In today's cloud-native world, companies are dealing with a deluge of telemetry data. But despite the concept of observability being more than six decades old, companies are still struggling to mature their observability practices. In turn, they can't tap into their data and extract insights that would otherwise help them improve performance, reliability, and cost.
According to Grafana Labs' 2024 Observability Survey, it doesn't matter what industry a company is in or the number of employees they have, the truth is: the more mature their observability practices are, the more time and money they save.
From AI to OpenTelemetry — here are four key takeaways from this year's report:
Too many tools
As businesses adopt new technologies and amass more data sources, they're also adding more observability tools to their toolkit to keep track of their systems. Collectively, respondents cited using 60+ technologies, and most use at least four observability tools.
But with more tools comes more complexity, which is why it's no surprise that among teams that have centralized observability, or a "single pane of glass" view of all their systems and data, 79% say it has saved them time or money as a result of lower MTTR, vendor fees, and operational costs.
How many observability technologies are you using?
AI isn't that helpful — yet
AI is seemingly everywhere these days, but in the observability space, there's more talk about its potential than there is about actually putting it into practice. Only 7% of respondents say they're using observability on AI systems and LLMs, while 46% say it's not even on their radar.
But for those who are thinking about using AI in observability, anomaly detection is cited as the most exciting use case. Roughly half also see value in predictive insights, dashboard generation, query assistance, and automated incident summaries.
Which AI/ML-powered features would be most valuable to your observability practice?
Open source and open standards reign supreme
Open source plays an important role in the observability landscape, with 80% of the most popular technologies cited in the survey being open source. It's no surprise that OpenTelemetry and Prometheus top that list and continue to gain traction. In fact, an overwhelming majority of respondents are investing in Prometheus (89%) or OpenTelemetry (85%) — and almost 40% of respondents use both in their operations, with more than half increasing their usage of each project over the past year.
Concern over cloud costs is growing, but observability maturity can help
Respondents were asked where they land on Grafana Labs' Observability Journey Maturity Model and while a little over half say their organization has taken a proactive approach, more checked reactive than systematic.
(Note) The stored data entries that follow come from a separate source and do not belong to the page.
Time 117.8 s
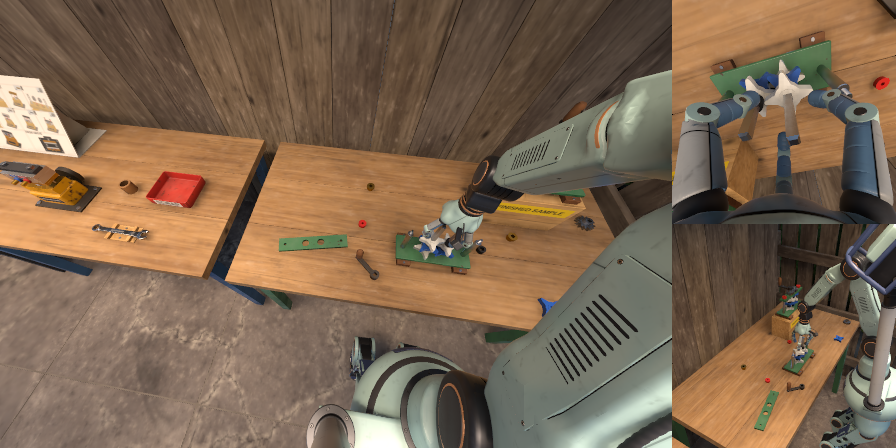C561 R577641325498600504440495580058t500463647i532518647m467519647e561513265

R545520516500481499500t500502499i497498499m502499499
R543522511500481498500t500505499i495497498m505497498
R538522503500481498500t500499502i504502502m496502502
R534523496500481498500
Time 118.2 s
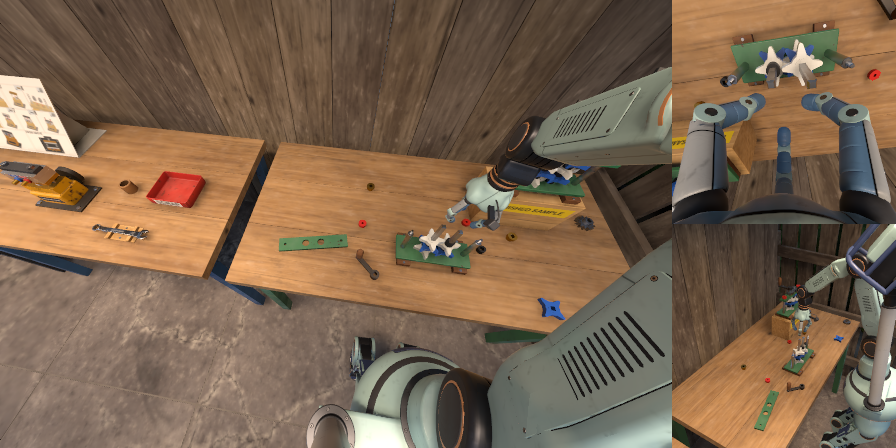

Being reactive means that more often than not, customers are raising issues before observability teams can catch them, while taking a systemic approach means developing procedures and implementing tools to find issues before users, and minimize their impact.
The different approaches can result in very different outcomes, with 65% of those with a systematic approach having saved time or money through centralized observability, compared to just 35% of those who take a reactive approach.
And since more than half of respondents say cost is their biggest concern, moving towards a systemic approach to observability has never been more important.
From centralizing systems and embracing open source standards to exploring new ways to use AI and fostering more proactive strategies — organizations can streamline that complexity and pave the way for enhanced operational efficiency and effectiveness.
Methodology: Grafana Labs surveyed over 300 people from all around the world for the report. Respondents hailed from companies of all sizes, from less than 10 employees to more than 5,000, and spanned across all industries, including technology, financial services, retail, healthcare, and more, providing a holistic view of the diverse landscape of observability practices and challenges across various sectors and organizational scales.